AM: The first is the attachment stage, having this deep bond that happens with the primary caregiver. Attachment parenting is sort of an umbrella term that people often equate with lengthy breastfeeding, but really it’s an approach to creating a deep bond with your child and being consistent. The second is the exploration stage; the key there would be to create safety and freedom for the little one. The third stage is identity. It’s really important for caregivers to mirror this so children can form a sense of identity in life; they achieve that by being mirrored as consistently and accurately as possible. The fourth stage is competence, so you want to help them in doing things themselves and step away when they don’t need help.
These main four stages are very intuitive and they require a lot from the parents if we want to do it well. That’s where community comes in. These first four stages of development put a lot of pressure on the parents and teachers and other adults around young people, so community is key.
The fifth and sixth stages I’m not as obsessed with because they’re later, but I think they’re about intimacy and compassion and service, developing the capacity in the teen years to forge functional connections with people.

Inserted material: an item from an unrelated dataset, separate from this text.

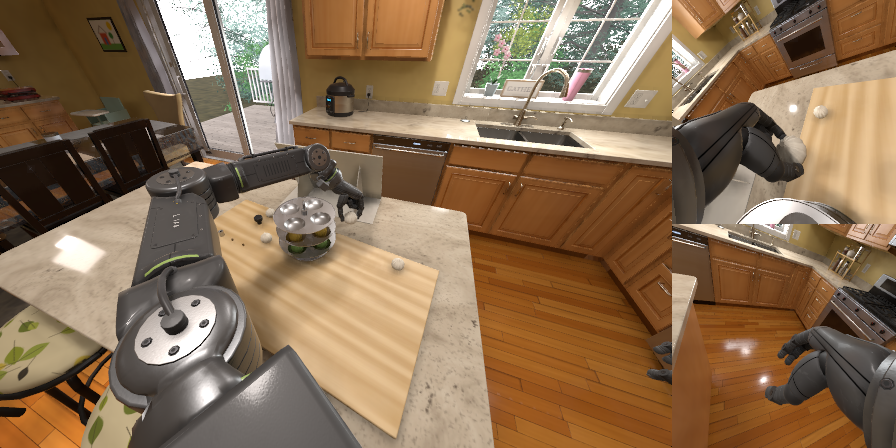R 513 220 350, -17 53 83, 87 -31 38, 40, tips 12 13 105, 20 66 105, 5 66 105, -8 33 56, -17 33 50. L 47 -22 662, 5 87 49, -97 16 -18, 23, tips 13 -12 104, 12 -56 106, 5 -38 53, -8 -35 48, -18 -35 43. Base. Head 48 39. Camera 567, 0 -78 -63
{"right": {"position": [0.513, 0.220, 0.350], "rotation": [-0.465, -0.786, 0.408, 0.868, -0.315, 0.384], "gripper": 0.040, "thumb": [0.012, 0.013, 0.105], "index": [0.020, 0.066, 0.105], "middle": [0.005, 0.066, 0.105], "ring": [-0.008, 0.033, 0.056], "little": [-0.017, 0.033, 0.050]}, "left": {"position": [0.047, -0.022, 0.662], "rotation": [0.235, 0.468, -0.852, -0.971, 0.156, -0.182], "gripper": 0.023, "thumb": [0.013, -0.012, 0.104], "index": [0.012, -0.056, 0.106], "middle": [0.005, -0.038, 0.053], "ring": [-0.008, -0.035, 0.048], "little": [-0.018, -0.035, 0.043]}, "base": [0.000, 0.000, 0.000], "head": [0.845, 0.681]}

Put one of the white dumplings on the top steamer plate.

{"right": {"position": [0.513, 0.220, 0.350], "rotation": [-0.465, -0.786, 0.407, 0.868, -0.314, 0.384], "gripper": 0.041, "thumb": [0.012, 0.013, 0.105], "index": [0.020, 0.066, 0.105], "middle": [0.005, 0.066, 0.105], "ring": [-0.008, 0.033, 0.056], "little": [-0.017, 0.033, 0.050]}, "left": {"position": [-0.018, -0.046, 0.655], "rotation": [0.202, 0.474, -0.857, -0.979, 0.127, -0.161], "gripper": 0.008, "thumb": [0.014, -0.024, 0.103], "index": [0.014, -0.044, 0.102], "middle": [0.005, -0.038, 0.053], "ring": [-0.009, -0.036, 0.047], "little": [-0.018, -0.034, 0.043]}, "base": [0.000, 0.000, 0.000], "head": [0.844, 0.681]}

ET: You’re a fan of Harville Hendrix, PhD, whose book, Keeping the Love You Find: A Personal Guide (Atria), you’ve said changed your view of relationships. How did it enlighten you?

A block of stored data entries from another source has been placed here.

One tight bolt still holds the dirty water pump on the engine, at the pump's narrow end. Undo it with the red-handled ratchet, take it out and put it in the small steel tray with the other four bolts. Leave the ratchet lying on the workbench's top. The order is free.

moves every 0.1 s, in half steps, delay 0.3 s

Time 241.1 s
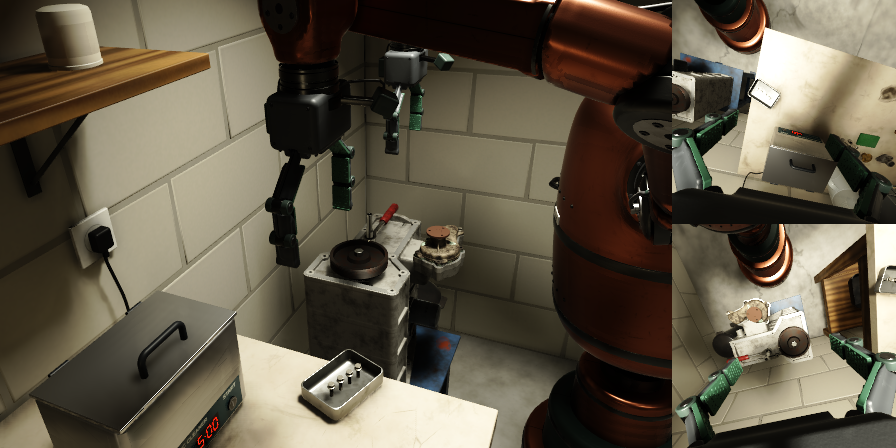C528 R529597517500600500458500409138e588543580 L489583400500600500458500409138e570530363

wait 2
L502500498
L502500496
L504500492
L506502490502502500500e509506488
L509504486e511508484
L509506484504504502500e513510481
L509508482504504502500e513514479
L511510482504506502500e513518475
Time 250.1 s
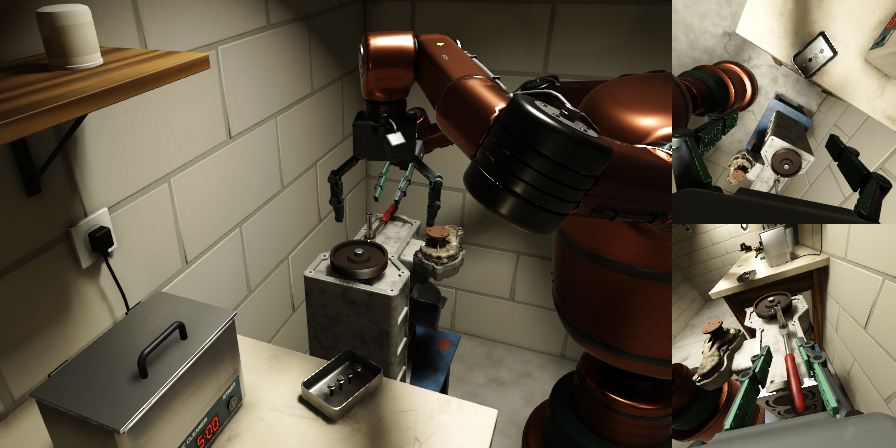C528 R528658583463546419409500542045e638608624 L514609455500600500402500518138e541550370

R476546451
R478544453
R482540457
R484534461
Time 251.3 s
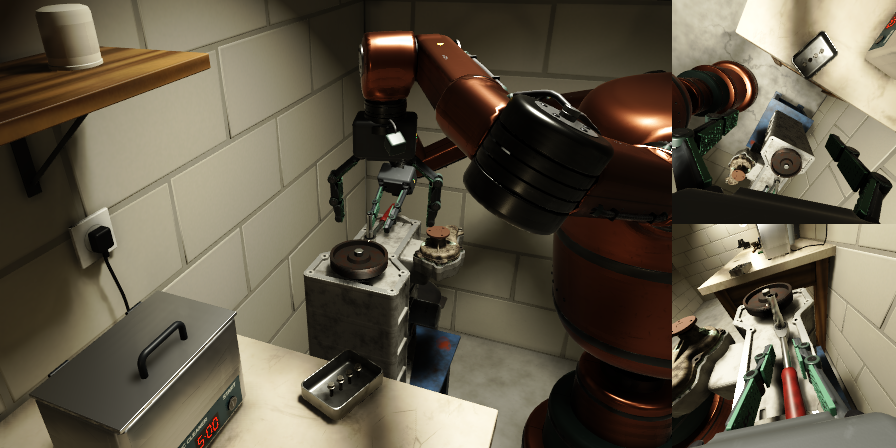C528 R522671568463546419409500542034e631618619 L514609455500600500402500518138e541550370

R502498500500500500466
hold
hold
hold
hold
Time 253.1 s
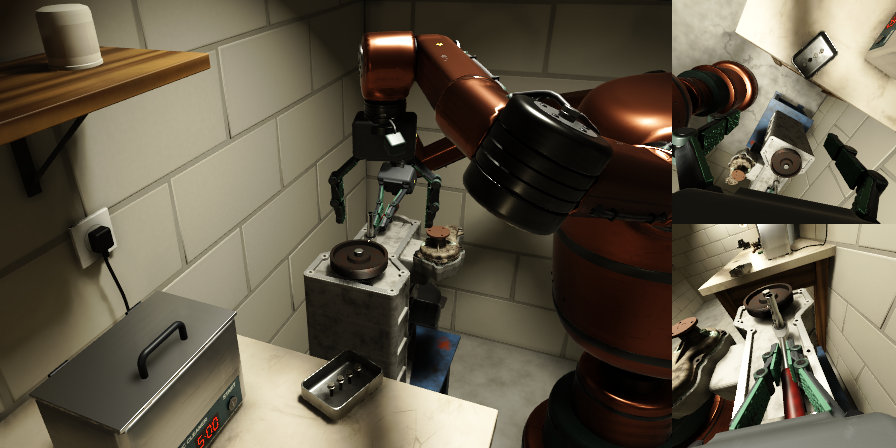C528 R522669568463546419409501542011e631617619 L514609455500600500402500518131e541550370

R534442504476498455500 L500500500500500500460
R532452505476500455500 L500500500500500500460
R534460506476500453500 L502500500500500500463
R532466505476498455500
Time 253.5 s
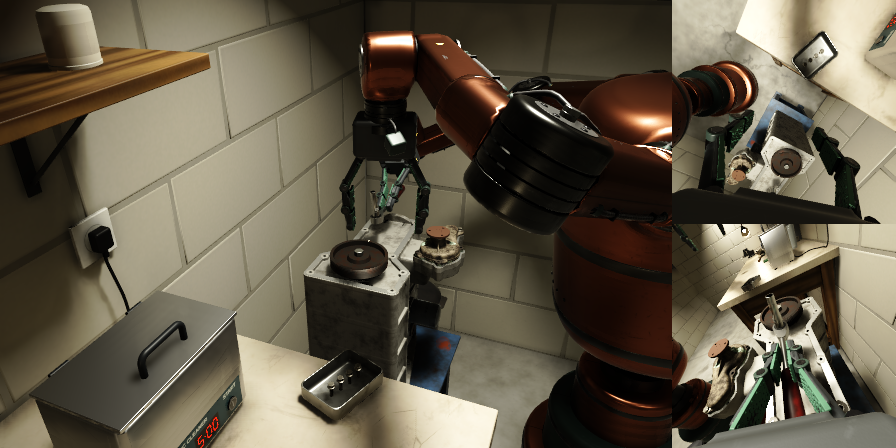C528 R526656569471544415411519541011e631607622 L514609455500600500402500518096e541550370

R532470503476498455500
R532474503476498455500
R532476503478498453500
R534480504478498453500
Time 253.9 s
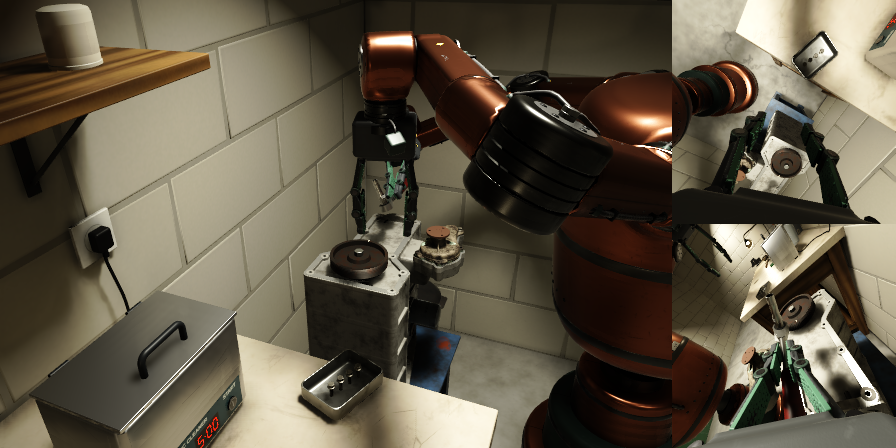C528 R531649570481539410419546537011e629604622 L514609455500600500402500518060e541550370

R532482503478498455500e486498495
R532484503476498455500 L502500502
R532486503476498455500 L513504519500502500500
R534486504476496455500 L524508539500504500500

AM: It created such profound self-awareness. It clarified things by explaining why I had some of the tendencies I had, to be maybe the pursuer in the relationship or being the person who runs away or shuts down. It brings you through that whole journey in such an intelligent, compassionate, spiritual and clear way that relationships were no longer a mystery anymore.

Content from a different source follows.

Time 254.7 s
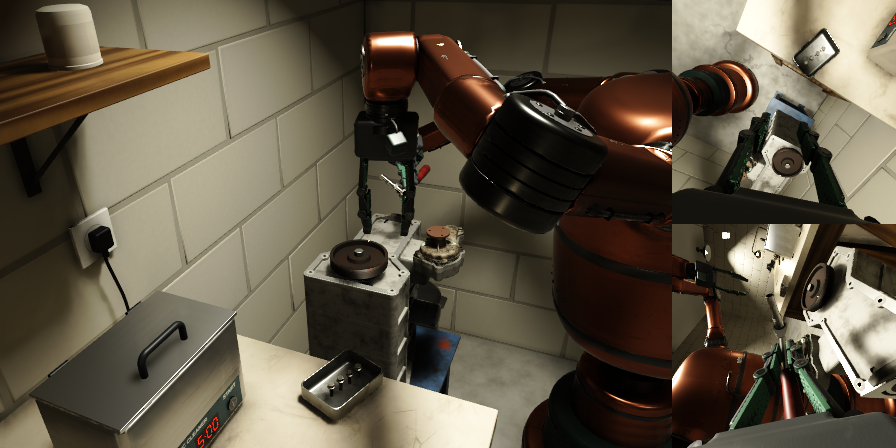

I believe that a committed partnership could offer a kind of healing that less committed relationships simply could not offer. One great quote is that the healing is commensurate to the degree of commitment and intimacy in a relationship. Even in a professional relationship, that becomes a hotbed for some mutual healing. The professional world could benefit from a little healing, to be honest. It can be harrowing for the sensitive artist.
Writing this book is actually a bit of a lifesaver. There are certain perspectives that come from being in the heat of fame, wanting to comment on what’s happening politically, socially and culturally in the world.
ET: What spa treatments soothe you?
AM: Ideally it would be a hot springs somewhere. Locally there’s the Beverly Hot Springs. Deep tissue massage. I love when the practitioner can blend their sensibilities, approach it from a very holistic way, with a sense of spirit, deep compassion and skill.
ET: What is your take on the therapeutic benefits of music?
AM: There’s the universality of it. In Japan, China, India and all these places where I’ve had the pleasure and privilege of playing, there are a lot of people in the audience who don’t speak English, and yet there’s this visceral response. I’m convinced that sound waves can move energy and change vibration. I know that’s certainly the case with me. Whether it’s crystal bowls for me, whether it’s meditation music, whether it’s chanting—my brother creates such beautiful kirtan [chanting] music and I love going to his live shows—anything that can involve this healing quality I’m a big fan of. I’m still a student of it. I’m learning what it actually means on a scientific level because there have been a lot of studies about how sound affects cells. I have a profound fascination with it all, what it means to be human, what we are doing here and how we got here.
ET: It’s obvious that you don’t discount the negative side of life. You once said, “We’re taught to be ashamed of confusion, anger, fear and sadness, and to me they’re of equal value to happiness, excitement and inspiration.”
AM: Are frustration and depression my favorites? No. But they are usually an indication of something. So part of how I get back to wellness is by walking through the valley of challenge.